Five consecutive green lights at the bottom is rare and it happened to me one day. At 38 mph I can dismiss a lot of traffic in a few seconds and the last negotiation is the railroad and trolly tracks and if I don't touch the brakes on the block before the crossing, where the pavement is smoother, there is no chance to decelerate in the final 200 feet before the railroad crossing where the pavement is brawny and pitching 6%. I was following a contractor truck at about five car lenths, and the crossing arm bell dinged and to my amazement the truck stopped cold. The last thing through my mind was "well at least I wont end up under the train".
celeritas
December 22, 2007 | Unregistered Commenter Anonymous
This almost exact same accident happened to me, except that the driveway was a road and I was on a motorbike at the time. The car driver actually said he saw the light his way go red and so turned without checking oncoming, his view was blocked by other cars, the road he was turning into was 30meters from the lights so of course it tok a bit longer for me to get to where he suddenly appeared. It was instantaneous, i only saw him when the side of his car was 3 metres in front of me and he was still moving at 20-25kmh. bang, acrobatic flip off bike and landed on my arse 5 metres from the other side of the car. No injuries sustained. My lesson from this and all other hits and misses is to approach intersections in such a way that all cars see me, and to use the lights only as an indicator of what the cars may be doing, not what i'm going to do...but thats a bad one Dave, especially after so many years on the bike eh?
December 23, 2007 | Unregistered Commenter gate28
I've been wondering about this story. It was the same "gap in traffic for a left turn" that was the cause for my car vs bike accident this year. The few time's I've been back on the road this winter, I've been hyper aware of gaps in traffic and places where people may turn in front of me. Right or wrong by traffic laws, I'm the only one that can insure my saftey and I'm riding more defensively now.
December 25, 2007 | Unregistered Commenter riddenwords
im not sure if motorbike insurance covers riding on a pushbike but if you are a frequent rider it might be worth checking out...

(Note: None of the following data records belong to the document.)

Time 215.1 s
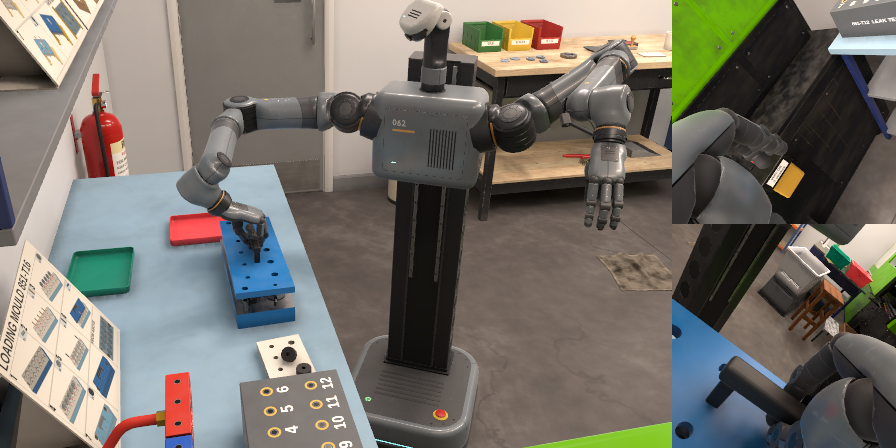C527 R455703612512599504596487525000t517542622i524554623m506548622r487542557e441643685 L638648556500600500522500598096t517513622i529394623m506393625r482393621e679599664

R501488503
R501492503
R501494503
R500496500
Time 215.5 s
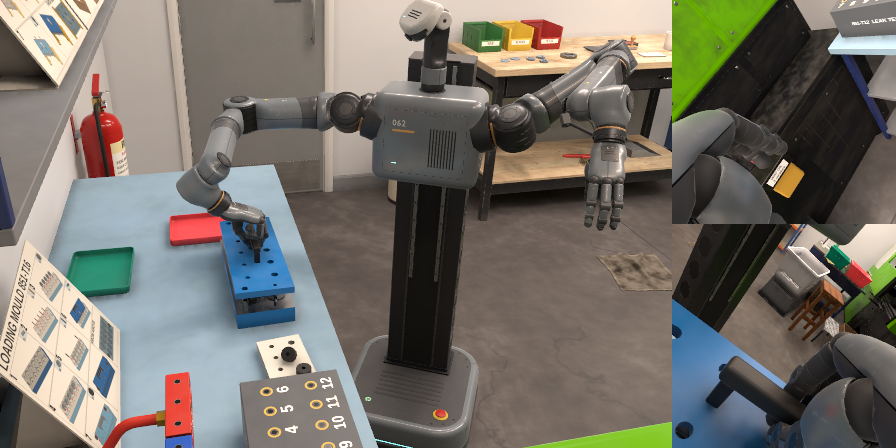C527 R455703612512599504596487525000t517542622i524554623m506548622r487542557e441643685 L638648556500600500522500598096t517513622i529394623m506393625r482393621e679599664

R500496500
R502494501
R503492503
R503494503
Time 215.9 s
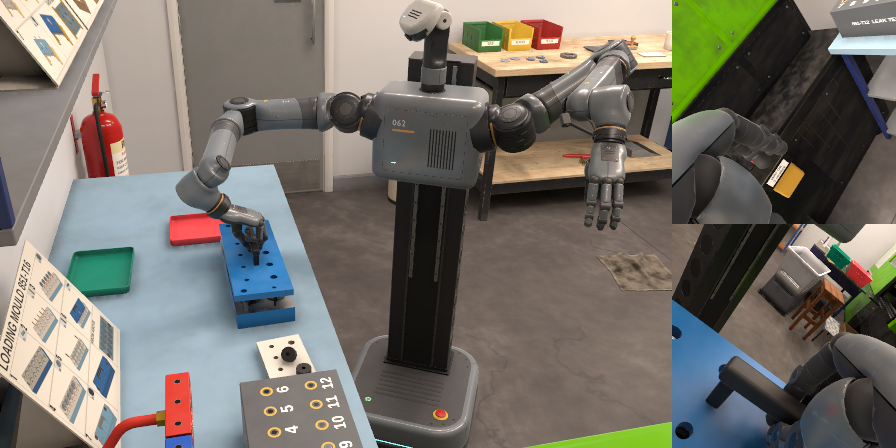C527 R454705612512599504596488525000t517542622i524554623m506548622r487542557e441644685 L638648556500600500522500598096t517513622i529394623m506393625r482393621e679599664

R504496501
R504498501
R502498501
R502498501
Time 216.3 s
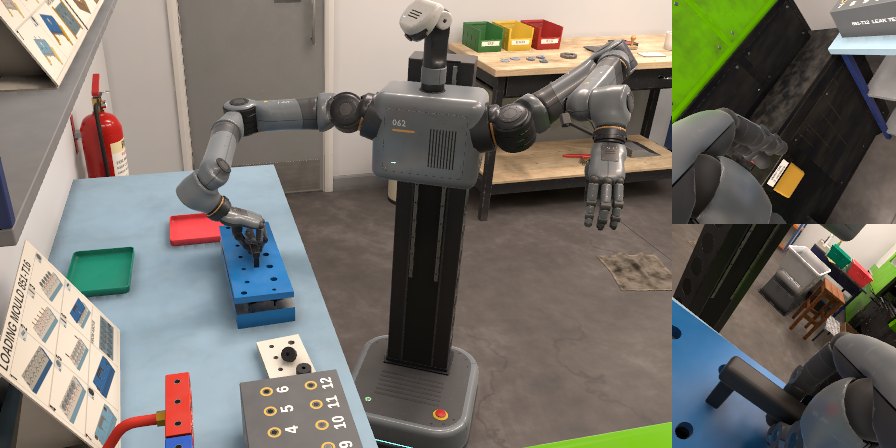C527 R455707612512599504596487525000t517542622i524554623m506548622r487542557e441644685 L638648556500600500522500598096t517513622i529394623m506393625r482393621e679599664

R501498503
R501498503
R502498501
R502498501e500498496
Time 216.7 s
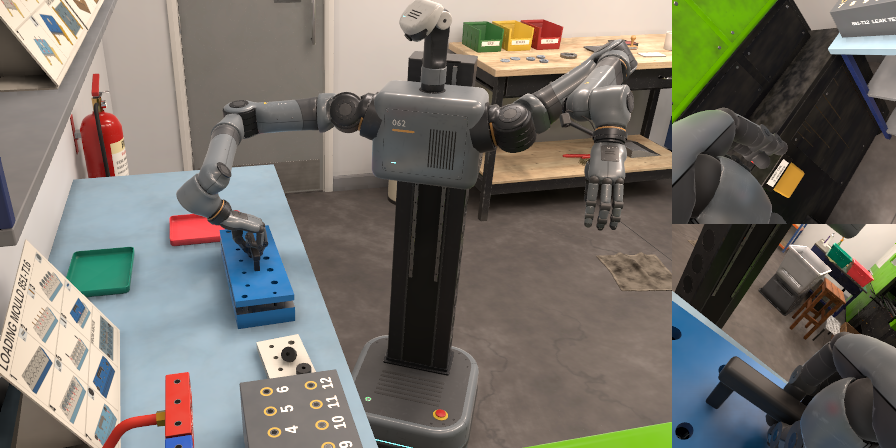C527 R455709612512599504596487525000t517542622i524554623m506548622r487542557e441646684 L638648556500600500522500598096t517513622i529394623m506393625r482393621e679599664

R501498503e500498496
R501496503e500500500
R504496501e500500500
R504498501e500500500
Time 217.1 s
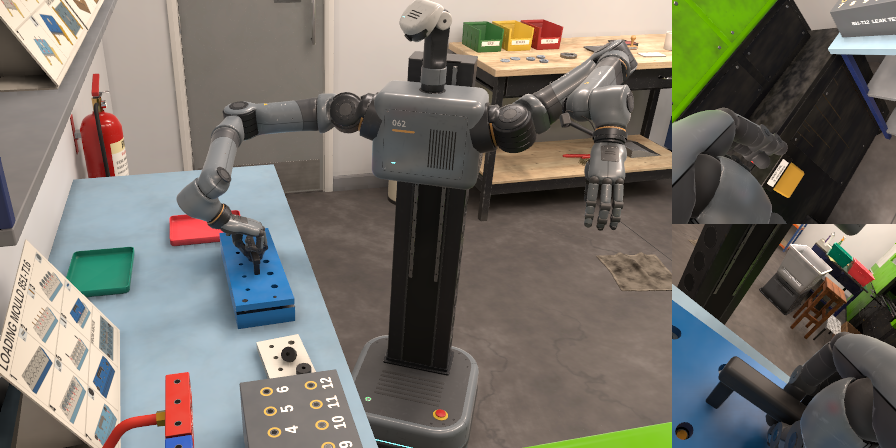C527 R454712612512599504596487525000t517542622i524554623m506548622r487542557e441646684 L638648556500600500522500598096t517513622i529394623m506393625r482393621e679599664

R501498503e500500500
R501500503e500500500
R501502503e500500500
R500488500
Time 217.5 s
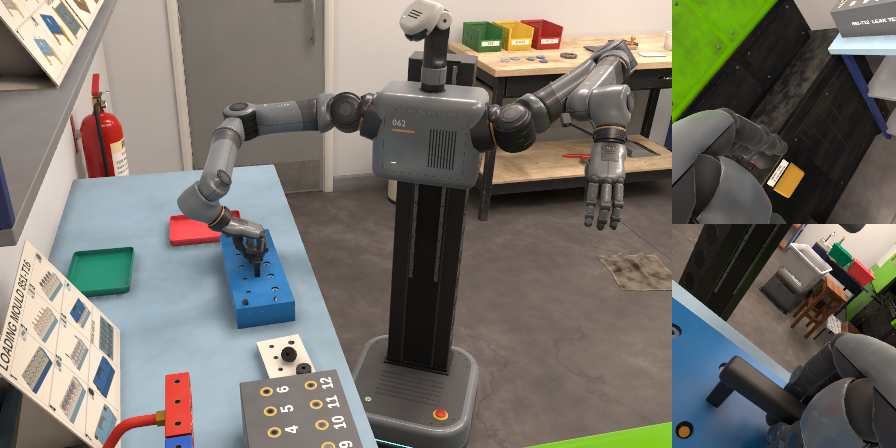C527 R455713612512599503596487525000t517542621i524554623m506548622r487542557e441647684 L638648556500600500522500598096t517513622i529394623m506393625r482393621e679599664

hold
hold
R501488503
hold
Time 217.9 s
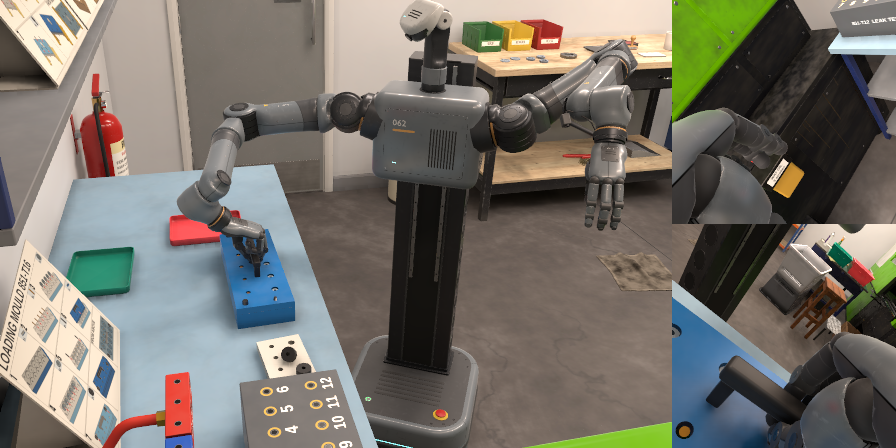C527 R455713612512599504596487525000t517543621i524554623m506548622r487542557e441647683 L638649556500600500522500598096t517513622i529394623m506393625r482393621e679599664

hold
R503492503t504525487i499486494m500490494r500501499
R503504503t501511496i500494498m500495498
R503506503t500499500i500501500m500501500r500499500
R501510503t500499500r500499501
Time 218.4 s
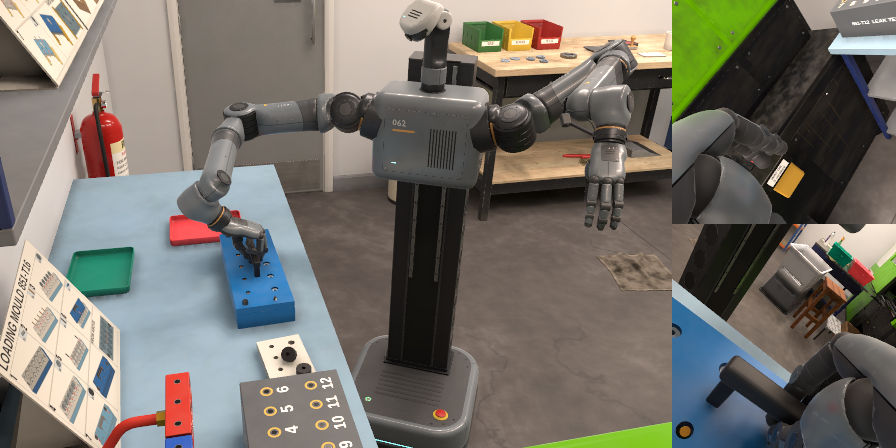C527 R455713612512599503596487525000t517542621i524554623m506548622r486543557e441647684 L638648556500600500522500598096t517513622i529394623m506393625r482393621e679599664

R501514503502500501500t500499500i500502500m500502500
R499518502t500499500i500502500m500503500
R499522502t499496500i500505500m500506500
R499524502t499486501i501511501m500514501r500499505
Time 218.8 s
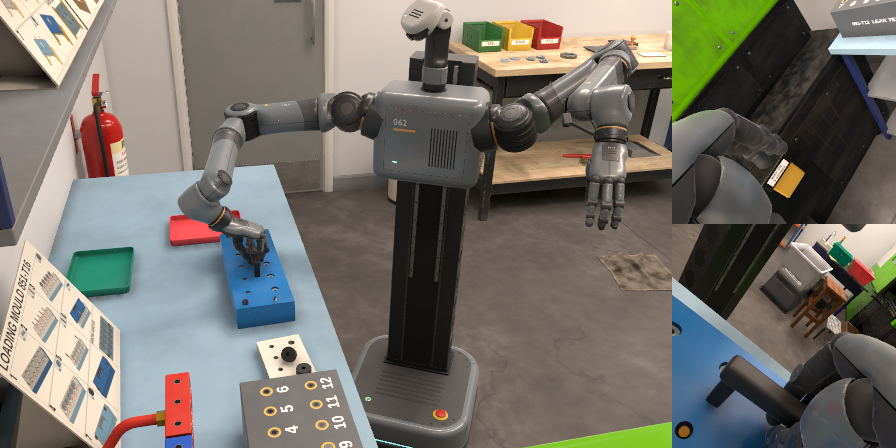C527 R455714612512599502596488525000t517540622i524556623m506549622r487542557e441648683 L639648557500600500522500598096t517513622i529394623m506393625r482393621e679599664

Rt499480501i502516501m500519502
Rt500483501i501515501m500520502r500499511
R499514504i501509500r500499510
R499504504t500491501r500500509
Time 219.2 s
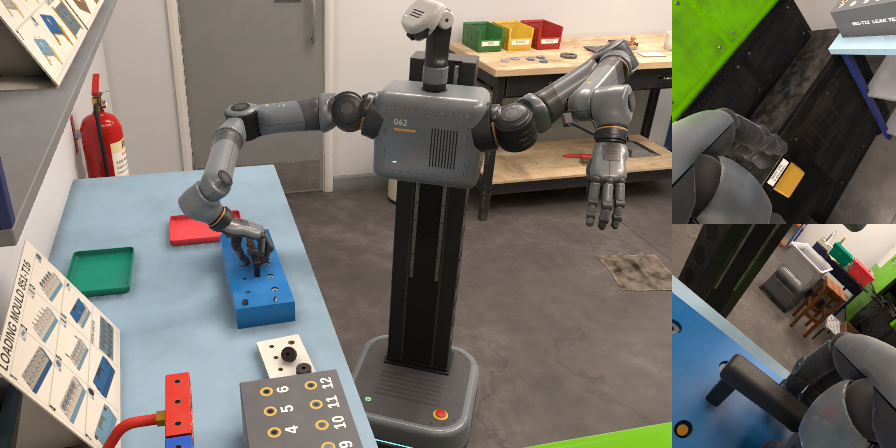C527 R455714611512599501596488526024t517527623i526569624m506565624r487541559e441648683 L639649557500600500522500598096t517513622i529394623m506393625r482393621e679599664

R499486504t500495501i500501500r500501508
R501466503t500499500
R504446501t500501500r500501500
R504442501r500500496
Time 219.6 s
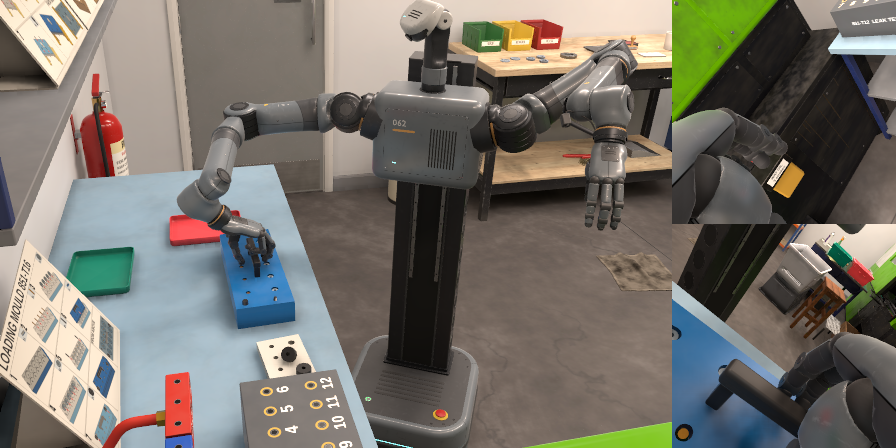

get it cheaper. get your motor bike insurance online !
Glad you're doing well, Dave.

One bit in your post is something I live by, and it has served me well in 40+ years of riding. If I'm approaching an intersection where a vehicle is about to make a left turn in front of me (signaling, in the left turn lane, etc.), I always check back to see if any vehicles are coming from behind in the direction I'm travelling. If not, I'm on the brakes.

It's particularly sketchy when you're the "last in line" to clear the intersection.